Вот оно. Над горизонтом клубился вечный туман, но серые тучи поблескивали серебром.
Всходило солнце.
В любом другом месте это никого бы не удивило. Но в Маковом царстве Ада солнцу запрещено было всходить. На протяжении бессчетных тысячелетий владения Селии были погружены в сумерки. Их окутывала дымка, застилали туманы, и все это создавало парниковый эффект. Высокая влажность, вечная тень — здесь прекрасно чувствовали себя орхидеи. Они бы не вынесли прямых солнечных лучей.
Селия прищурилась, глядя на зарождающийся рассвет. Светило не показывалось на небе с тех пор, как после Великой войны Селия завладела этими пределами Ада.
Чем еще это могло быть, как не прелюдией к вторжению?
Пусть только попробуют. Они увидят, что Королеву Маков не застанешь врасплох.
Селия закрыла глаза и почувствовала на щеках тепло далекого солнца.
Предательски утешительным было это тепло. И близким. Солнце всходило за ближайшим холмом.
Селия простерла руку к своим джунглям. Лианы и деревья расступились. Инцитата поскакала рысью по образовавшейся тропе через густые заросли и вскоре поднялась вверх по склону холма.
Чувствуя тревогу свой госпожи, джунгли продемонстрировали ей свежие, только что распустившиеся цветы, окутанные облаками пыльцы и источавшие токсичный нектар. Они наполняли атмосферу ядовитыми ароматами.
На вершине холма Селия снова натянула поводья и придержала Инцитату.

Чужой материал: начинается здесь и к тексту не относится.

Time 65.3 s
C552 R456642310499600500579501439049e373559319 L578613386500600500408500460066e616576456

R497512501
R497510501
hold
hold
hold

Местность, простиравшаяся перед ней, была ярче всего озарена восходящим солнцем. Здесь не росло ничего, кроме единственного адского спирального дерева.
Селия прикусила губу, пораженная тем, что свет добрался сюда. Хотя, конечно, это наверняка связано с двойняшками Пост, а именно с Элиотом.

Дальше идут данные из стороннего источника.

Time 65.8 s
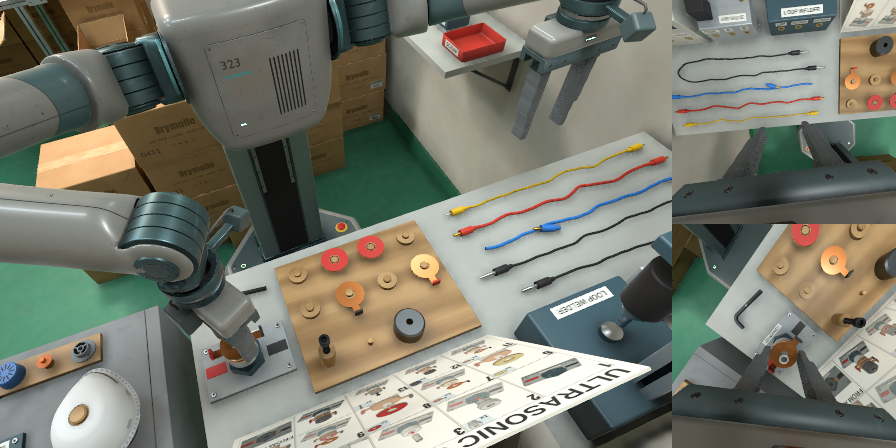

Адские спиральные деревья в ее владениях были предназначены для тех, кто особенно раздражал Селию. Стоило закопать в землю воронкообразное зернышко, и дерево быстро вырастало вокруг своей жертвы. Оно питалось страданиями, оно обвивало руки и ноги, гладило, обволакивало, тянуло и растягивало, и в конце концов того, кто находился в плену у этого растения, уже невозможно было узнать… по крайней мере, несчастный переставал походить на человека. После того как дерево вырастало полностью, в его объятиях оставался мешок плоти, порванных сухожилий и превращенных в пыль костей.[102]

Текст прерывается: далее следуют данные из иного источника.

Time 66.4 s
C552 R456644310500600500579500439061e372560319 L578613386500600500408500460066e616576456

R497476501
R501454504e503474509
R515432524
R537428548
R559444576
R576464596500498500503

Внутри ветвей этого дерева, сжатая с такой силой, что едва могла дышать, находилась смертная, которую некогда звали Джулией Маркс, — вернее, то, что от нее осталось.
Между корявыми сучьями сверкнул голубой глаз.
— Да восславят все Повелительницу Боли, — произнесла Джулия и рассмеялась.
Это был дерзкий смех — или смех той, которая полностью утратила рассудок.
В обычных обстоятельствах за такую неслыханную наглость Селия сожгла бы и дерево, и того, кого обнимали его ветви. Но сейчас ей требовалось нечто большее, нежели немедленное удовлетворение злости..
Селия заставила себя остыть. Эта девчонка кое-чего стоила. Мало кто был хоть на толику столь же храбр, как она.
— Приветствую тебя, пища червей, — сказала Селия.
— Чего ты хочешь?
— Ослабить твою боль.
— Эти слова я уже слышала, — прошептала Джулия. — Боль всегда возвращается. Какой смысл?
— Сейчас все иначе. Я предлагаю тебе путь к источнику твоих страданий. К юному маэстро Элиоту.
— К Элиоту? — Голос Джулии утратил дерзость. Она долго молчала, а потом прошептала: — Я его слышу. А ты слышишь? Он зовет меня.